Item 1.01 | Entry into a Material Definitive Agreement. |
The information contained in Item 5.02 of this Form 8-K is hereby incorporated by reference into this Item.
Item 5.02 | Departure of Directors or Certain Officers; Election of Directors; Appointment of Certain Officers. |
On February 10, 2022, Kiromic BioPharma, Inc. (the “Company”) and Mr. Gianluca Rotino (“Mr. Rotino”) entered into a Transition and Consulting Agreement dated as of February 9, 2022 (the “Rotino Agreement”). Pursuant to the terms of the Rotino Agreement, effective as of February 9, 2022, Mr. Rotino’s employment as the Company’s Chief Strategy and Innovation Officer terminated and the Company retained Mr. Rotino to provide consulting services to the Company for a period of nine months (or until November 9, 2022). Notwithstanding the foregoing, the Rotino Agreement may be terminated by either the Company or Mr. Rotino upon 30 days’ prior written notice, except no such prior notice shall be required in the event the Company terminates the Rotino Agreement for cause.

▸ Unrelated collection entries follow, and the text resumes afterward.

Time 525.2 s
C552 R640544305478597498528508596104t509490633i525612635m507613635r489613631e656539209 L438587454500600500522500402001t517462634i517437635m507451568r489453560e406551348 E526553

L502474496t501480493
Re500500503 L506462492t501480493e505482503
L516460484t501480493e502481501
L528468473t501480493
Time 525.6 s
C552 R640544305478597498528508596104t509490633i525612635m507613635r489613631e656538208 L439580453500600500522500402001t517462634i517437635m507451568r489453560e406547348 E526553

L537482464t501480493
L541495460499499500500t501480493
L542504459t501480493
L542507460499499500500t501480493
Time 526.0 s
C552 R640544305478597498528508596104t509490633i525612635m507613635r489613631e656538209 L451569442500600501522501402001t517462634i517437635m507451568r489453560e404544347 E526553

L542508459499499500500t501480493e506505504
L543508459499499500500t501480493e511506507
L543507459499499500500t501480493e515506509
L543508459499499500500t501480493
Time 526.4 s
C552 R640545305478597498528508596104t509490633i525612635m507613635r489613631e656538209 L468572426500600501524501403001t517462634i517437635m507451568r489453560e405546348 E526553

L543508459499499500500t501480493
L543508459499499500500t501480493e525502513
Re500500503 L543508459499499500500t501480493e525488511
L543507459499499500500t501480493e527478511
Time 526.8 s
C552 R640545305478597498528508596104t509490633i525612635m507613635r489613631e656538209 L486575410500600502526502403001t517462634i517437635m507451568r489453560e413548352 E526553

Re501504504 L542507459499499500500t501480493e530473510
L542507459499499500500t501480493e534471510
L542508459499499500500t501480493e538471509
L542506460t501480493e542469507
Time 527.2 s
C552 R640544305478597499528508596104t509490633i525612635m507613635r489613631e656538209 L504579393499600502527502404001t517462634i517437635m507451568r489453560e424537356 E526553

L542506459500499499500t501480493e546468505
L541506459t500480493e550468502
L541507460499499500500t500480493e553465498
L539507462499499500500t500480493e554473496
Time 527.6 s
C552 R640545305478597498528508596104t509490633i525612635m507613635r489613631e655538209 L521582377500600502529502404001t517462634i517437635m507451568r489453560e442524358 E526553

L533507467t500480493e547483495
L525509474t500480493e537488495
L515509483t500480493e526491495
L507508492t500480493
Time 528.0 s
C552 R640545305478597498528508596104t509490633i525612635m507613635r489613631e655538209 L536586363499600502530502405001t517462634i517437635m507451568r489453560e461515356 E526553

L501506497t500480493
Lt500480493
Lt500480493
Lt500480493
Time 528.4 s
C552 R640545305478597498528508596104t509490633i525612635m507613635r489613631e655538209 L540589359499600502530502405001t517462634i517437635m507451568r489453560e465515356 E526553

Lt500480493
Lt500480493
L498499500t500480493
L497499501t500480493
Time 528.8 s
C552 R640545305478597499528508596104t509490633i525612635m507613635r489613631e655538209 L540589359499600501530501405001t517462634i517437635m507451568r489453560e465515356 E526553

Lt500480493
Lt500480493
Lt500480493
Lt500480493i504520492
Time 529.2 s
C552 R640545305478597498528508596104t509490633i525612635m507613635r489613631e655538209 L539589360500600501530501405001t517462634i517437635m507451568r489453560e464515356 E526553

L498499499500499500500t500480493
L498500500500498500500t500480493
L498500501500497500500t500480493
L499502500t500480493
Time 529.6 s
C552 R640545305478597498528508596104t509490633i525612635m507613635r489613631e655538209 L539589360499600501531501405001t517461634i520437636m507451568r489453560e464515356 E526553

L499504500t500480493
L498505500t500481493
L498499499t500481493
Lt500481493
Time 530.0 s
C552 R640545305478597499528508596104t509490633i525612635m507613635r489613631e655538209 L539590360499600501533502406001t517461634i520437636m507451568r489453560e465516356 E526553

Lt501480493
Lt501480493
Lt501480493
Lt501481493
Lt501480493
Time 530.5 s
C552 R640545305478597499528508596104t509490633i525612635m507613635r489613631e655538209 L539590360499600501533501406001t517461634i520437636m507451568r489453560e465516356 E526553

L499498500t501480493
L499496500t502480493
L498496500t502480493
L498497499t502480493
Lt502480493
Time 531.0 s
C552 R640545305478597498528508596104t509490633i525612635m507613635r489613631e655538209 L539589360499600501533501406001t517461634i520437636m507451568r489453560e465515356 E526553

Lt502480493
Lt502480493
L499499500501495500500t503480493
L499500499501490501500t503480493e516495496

Pursuant to the Rotino Agreement, Mr. Rotino’s compensation shall be $25,000 per month. In addition, the Company agreed that Mr. Rotino’s service under the Rotino Agreement shall constitute continued service to the Company under the terms of the award agreements governing certain restricted stock units (“RSUs”) that were previously issued to Mr. Rotino and that Mr. Rotino’s previously issued RSUs will continue to vest. The Rotino Agreement contains standard termination, confidentiality, and proprietary rights provisions.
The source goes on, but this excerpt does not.